Here are some reasons why your PCR experiment may be failing:

-NaCl at 50 mM will inhibit the enzyme.
-Too much KCl in the reaction. Do not exceed 50 mM.
-Incorrect annealing temperature was used.
-Incomplete denaturation (time and temperature must be long and high enough).
-Template had long runs of GC's [Woodford et al. (1995) Nucleic Acids Res 23:539 show that by eliminating all potassium from the amplification reactions, GC-rich regions in templates are sufficiently destabilized to allow PCR].
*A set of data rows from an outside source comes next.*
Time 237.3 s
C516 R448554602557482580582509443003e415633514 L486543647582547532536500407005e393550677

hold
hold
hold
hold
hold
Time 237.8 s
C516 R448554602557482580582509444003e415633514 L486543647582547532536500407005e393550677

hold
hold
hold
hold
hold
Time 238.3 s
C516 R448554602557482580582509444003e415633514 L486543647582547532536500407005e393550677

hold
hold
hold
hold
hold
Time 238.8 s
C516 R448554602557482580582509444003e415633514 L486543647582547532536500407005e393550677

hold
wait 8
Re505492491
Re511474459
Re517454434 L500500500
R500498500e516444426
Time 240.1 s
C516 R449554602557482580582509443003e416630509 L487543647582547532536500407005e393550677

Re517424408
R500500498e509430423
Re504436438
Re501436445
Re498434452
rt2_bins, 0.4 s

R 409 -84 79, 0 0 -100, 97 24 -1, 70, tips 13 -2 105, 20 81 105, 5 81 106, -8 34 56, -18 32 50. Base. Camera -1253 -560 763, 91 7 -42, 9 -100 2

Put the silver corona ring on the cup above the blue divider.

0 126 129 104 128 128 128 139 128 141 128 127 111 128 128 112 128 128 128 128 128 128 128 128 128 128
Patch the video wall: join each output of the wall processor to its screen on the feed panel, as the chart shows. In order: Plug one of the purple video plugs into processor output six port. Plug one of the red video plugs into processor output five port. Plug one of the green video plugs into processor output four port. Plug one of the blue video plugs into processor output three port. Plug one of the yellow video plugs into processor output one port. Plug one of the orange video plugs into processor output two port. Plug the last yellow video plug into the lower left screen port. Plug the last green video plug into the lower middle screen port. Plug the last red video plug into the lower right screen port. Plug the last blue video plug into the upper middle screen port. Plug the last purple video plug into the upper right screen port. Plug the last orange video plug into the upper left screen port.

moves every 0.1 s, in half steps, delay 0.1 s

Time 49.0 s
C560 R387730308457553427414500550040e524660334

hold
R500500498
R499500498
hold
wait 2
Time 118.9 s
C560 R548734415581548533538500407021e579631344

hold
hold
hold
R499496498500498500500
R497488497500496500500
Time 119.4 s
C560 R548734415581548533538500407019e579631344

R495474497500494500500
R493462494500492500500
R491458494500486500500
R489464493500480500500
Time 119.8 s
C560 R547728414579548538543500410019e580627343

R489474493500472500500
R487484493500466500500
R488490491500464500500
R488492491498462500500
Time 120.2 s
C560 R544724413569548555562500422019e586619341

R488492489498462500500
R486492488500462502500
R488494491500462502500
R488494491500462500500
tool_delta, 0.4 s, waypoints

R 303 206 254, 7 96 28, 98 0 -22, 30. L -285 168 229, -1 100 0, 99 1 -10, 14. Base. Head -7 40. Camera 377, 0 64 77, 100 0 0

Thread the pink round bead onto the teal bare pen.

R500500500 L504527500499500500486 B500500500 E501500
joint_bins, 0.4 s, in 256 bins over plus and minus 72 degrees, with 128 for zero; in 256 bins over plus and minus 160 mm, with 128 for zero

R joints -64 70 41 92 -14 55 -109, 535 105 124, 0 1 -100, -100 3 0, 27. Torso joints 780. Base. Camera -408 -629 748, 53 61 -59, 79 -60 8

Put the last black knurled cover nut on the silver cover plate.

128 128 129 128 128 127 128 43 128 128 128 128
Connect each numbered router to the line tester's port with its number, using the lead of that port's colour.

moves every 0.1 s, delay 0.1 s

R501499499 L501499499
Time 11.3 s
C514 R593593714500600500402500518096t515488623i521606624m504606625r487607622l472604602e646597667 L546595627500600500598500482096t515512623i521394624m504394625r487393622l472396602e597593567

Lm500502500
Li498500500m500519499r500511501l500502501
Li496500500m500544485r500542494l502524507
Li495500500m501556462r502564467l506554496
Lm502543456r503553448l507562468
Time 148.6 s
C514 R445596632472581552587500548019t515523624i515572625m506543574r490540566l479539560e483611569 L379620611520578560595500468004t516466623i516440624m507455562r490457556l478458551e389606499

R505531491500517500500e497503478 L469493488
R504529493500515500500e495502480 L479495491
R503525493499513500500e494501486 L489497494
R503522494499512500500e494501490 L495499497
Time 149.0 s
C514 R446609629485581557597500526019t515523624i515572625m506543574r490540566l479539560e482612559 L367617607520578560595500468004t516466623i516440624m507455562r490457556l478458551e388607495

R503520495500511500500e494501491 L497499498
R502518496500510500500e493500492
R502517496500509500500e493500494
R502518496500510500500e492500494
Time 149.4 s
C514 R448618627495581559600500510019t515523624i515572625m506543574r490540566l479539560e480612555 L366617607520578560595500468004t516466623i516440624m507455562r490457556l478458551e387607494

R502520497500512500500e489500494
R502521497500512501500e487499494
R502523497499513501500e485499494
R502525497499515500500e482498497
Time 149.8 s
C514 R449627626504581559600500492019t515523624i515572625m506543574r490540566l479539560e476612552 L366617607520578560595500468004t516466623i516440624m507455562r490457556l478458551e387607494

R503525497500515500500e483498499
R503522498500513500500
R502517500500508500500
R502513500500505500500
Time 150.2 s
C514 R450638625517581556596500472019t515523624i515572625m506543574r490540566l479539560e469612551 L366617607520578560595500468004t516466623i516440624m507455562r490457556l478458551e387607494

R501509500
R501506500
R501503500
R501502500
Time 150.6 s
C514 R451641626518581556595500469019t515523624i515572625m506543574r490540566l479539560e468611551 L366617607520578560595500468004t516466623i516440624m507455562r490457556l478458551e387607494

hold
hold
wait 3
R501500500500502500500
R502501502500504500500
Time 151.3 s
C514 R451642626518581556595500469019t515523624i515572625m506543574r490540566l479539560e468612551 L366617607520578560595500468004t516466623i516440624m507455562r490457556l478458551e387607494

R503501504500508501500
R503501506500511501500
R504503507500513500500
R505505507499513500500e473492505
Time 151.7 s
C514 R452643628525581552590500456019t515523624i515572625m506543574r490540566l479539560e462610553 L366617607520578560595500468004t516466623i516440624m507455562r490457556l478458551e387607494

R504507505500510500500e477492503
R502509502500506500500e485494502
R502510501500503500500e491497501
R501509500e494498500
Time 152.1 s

-10% DMSO partially inhibits Taq.
-Hemin (in blood samples) inhibits Taq.
-Use of super-irradiated (treated with >2500 mJ/cm2) mineral oil will either inhibit or decrease yield of PCR product [Dohner (1995) Biotechniques 18:964].
-Do not use a wooden toothpick to pick colonies or scoop out DNA from a gel prior to PCR. It has been reported that this technique can inhibit PCR [Lee (1995) BioTechniques 18:225].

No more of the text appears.